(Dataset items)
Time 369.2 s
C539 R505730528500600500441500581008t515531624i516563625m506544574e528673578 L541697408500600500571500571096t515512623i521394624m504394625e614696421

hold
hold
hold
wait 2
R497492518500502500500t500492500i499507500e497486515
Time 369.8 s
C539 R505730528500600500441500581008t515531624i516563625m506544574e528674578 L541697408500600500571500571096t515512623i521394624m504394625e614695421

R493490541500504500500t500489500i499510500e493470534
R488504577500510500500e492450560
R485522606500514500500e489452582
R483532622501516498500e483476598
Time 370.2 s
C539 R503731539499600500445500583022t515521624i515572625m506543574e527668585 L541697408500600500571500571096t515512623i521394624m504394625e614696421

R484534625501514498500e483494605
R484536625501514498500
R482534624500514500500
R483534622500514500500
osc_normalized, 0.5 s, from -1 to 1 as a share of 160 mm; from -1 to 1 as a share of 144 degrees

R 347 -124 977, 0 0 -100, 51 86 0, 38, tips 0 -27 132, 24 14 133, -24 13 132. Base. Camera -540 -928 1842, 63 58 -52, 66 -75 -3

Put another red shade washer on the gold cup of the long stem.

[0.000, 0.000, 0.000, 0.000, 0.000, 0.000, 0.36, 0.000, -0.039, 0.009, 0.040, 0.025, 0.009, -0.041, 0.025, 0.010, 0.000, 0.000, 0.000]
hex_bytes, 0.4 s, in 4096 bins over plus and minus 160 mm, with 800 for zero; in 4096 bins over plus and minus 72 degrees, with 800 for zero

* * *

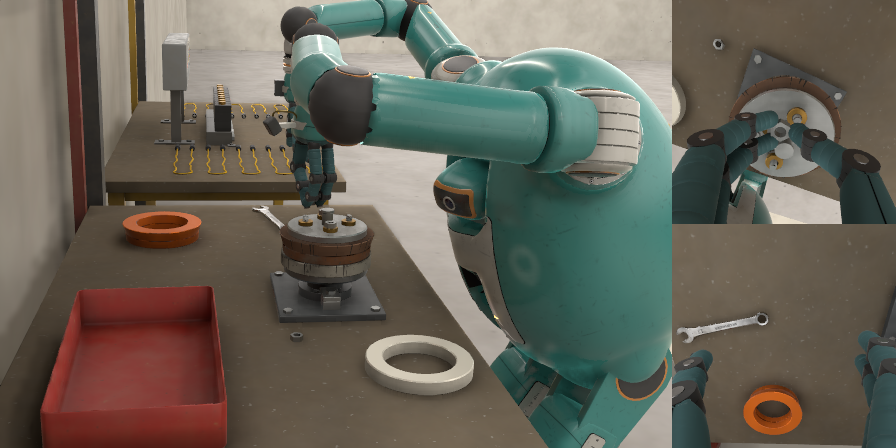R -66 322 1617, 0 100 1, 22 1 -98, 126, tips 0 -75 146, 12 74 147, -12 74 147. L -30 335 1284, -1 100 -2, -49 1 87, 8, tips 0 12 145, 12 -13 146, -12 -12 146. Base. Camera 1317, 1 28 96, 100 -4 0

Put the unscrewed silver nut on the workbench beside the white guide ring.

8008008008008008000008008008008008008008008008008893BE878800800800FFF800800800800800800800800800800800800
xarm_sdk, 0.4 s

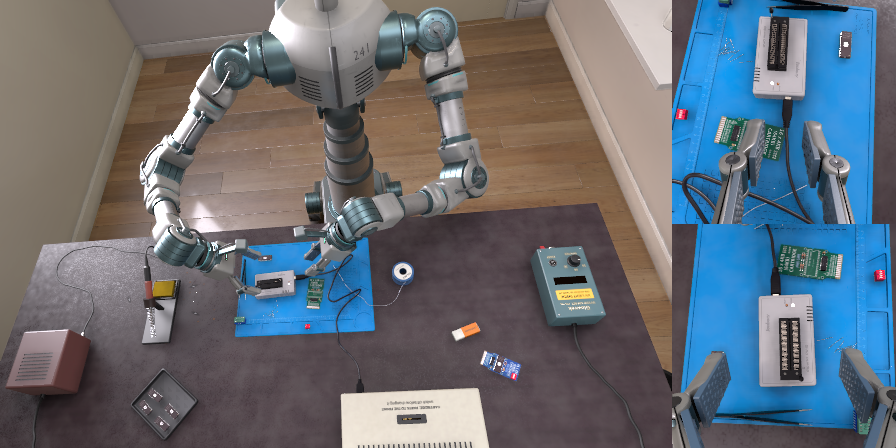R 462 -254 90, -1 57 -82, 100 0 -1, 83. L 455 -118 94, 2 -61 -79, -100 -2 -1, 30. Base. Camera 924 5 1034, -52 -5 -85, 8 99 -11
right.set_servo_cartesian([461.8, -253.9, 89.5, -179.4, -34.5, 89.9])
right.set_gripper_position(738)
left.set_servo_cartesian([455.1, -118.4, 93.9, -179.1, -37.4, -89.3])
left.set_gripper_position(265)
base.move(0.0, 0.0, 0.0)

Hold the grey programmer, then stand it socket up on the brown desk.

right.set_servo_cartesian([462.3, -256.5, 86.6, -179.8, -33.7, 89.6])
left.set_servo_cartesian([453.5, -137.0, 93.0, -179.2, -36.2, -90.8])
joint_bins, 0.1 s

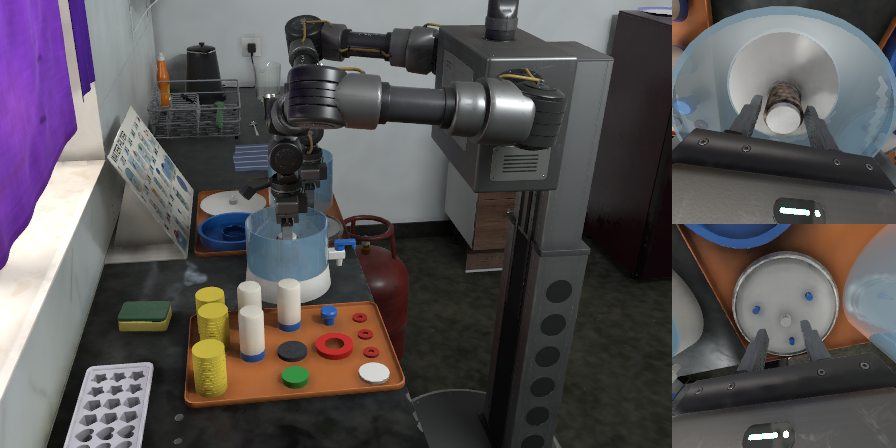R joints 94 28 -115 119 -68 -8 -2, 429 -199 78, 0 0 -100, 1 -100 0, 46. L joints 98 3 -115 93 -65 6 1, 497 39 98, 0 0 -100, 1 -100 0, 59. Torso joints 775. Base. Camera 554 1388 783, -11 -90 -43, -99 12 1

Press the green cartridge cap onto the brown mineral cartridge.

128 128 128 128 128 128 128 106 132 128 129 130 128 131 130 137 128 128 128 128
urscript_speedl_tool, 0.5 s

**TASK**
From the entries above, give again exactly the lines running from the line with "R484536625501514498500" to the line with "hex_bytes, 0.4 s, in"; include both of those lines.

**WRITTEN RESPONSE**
R484536625501514498500
R482534624500514500500
R483534622500514500500
osc_normalized, 0.5 s, from -1 to 1 as a share of 160 mm; from -1 to 1 as a share of 144 degrees

R 347 -124 977, 0 0 -100, 51 86 0, 38, tips 0 -27 132, 24 14 133, -24 13 132. Base. Camera -540 -928 1842, 63 58 -52, 66 -75 -3

Put another red shade washer on the gold cup of the long stem.

[0.000, 0.000, 0.000, 0.000, 0.000, 0.000, 0.36, 0.000, -0.039, 0.009, 0.040, 0.025, 0.009, -0.041, 0.025, 0.010, 0.000, 0.000, 0.000]
hex_bytes, 0.4 s, in 4096 bins over plus and minus 160 mm, with 800 for zero; in 4096 bins over plus and minus 72 degrees, with 800 for zero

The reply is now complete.